李力^1,2,3, 王一轩^1,2, 罗芬^1,2, 张文涛^1,2, 赵巍^1,2, 李小强³

1. 华东交通大学材料科学与工程学院南昌 330013;
2. 华东交通大学轨道交通基础设施性能监测与保障国家重点实验室南昌 330013;
3. 华南理工大学国家金属材料近净成形工程技术研究中心广州 510641

收稿日期:2023-05-16 修回日期:2023-11-15 出版日期:2024-04-20 发布日期:2024-06-17
作者简介:李力,男,1979年出生,博士,副教授,硕士研究生导师。主要研究方向为钎焊连接及接头强韧化、电子微连接技术与材料、焊接工艺及变形控制等。E-mail:liliecjtu@163.com;李小强(通信作者),男,1972年出生,博士,教授,博士研究生导师。主要研究方向为金属粉末精密成形与烧结技术及理论、异种金属材料焊接技术。E-mail:lixq@scut.edu.cn
基金资助:
国家自然科学基金(51865012)、江西省自然科学基金(20202BABL204040)、江西省教育厅科学技术研究(GJJ170372)和国家金属材料近净成形工程技术研究中心开放基金(2016005)资助项目。

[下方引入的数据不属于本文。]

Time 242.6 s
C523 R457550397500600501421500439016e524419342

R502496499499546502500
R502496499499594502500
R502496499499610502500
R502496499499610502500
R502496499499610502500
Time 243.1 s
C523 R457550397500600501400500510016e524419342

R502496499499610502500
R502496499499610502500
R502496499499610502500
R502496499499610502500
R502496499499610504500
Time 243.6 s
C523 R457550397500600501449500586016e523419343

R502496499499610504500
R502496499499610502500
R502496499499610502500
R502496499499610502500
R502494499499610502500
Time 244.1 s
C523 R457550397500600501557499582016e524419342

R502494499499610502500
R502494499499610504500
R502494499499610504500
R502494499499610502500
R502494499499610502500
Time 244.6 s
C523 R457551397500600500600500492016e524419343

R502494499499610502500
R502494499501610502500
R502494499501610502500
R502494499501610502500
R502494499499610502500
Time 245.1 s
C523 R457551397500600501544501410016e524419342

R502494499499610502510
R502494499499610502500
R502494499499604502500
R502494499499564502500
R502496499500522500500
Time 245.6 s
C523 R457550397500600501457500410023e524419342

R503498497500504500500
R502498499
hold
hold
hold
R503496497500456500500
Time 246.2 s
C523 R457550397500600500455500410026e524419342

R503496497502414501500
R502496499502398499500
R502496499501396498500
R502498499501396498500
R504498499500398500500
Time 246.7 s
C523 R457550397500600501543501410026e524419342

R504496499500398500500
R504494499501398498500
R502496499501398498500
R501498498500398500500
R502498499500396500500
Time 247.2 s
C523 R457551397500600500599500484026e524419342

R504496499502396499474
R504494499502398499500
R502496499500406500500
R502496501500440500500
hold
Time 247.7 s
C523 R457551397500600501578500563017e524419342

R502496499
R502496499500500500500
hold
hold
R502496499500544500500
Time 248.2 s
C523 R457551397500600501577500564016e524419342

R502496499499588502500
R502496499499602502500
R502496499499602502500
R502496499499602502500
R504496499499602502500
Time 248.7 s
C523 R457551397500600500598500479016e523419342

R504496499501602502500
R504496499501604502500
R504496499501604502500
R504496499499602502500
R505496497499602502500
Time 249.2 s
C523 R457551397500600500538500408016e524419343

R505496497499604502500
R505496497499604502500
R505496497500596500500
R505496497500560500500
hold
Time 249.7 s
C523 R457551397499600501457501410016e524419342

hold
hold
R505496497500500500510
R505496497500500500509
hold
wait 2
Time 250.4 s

Effect of Brazing Time on TiAl Joint Brazed with TiH₂-65Ni+TiB₂ Filler

LI Li^1,2,3, WANG Yixuan^1,2, LUO Fen^1,2, ZHANG Wentao^1,2, ZHAO Wei^1,2, LI Xiaoqiang³

1. School of Materials Science and Engineering, East China Jiaotong University, Nanchang 330013;
2. State Key Laboratory of Performance Monitoring and Protecting of Rail Transit Infrastructure, East China Jiaotong University, Nanchang 330013;
3. National Engineering Research Center of Near-net-shape Forming for Metallic Materials, South China University of Technology, Guangzhou 510641

Received:2023-05-16 Revised:2023-11-15 Online:2024-04-20 Published:2024-06-17

摘要/Abstract

摘要： 基于Kissinger方程计算激活能对机械球磨法制备的(TiH₂-65Ni)₁_-_x(TiB₂)_x(x=0～17.70wt.%)复合粉末钎料进行成分优化，并采用TiB₂含量为8.16 wt.%的最优钎料在1 230℃下钎焊连接Ti-47Al-2Nb-2Cr-0.15B (at.%)合金。系统研究TiAl钎焊接头界面组织和形成机理以及钎焊时间(0～20 min)对接头界面组织和抗剪强度的影响规律，并在详尽分析接头界面组织与抗剪强度关联性基础上揭示TiB晶须的强化机制。结果表明，TiAl钎焊接头界面组织为γ-TiAl/α₂-Ti₃Al+τ₃-Al₃NiTi₂(层Ⅰ)/τ₃-Al₃NiTi₂+α₂-Ti₃Al(层Ⅱ)/α₂-Ti₃Al+τ₃-Al₃NiTi₂+TiB(层Ⅲ)/τ₃-Al₃NiTi₂+α₂-Ti₃Al(层Ⅱ)/α₂-Ti₃Al+τ₃-Al₃NiTi₂(层Ⅰ)/γ-TiAl。随着钎焊时间的增加，与钎缝基体热力学相容性较好的TiB晶须长径比先增大而后团聚堆积，钎缝中孔洞先消失而后又出现，时间过长时钎缝中还会存在裂纹和高的残余应力，导致接头抗剪强度先增加后急剧减小。钎焊时间10 min时，接头抗剪强度达到最大值332.87 MPa，以准解理断裂方式脆断于层Ⅱ中。通过改变钎焊时间来调控TiAl合金的溶解和扩散量以期生成较多大长径比的TiB晶须，促使接头组织细化、物相分布均匀，为TiAl合金的推广使用及其高质量钎焊连接提供技术支撑。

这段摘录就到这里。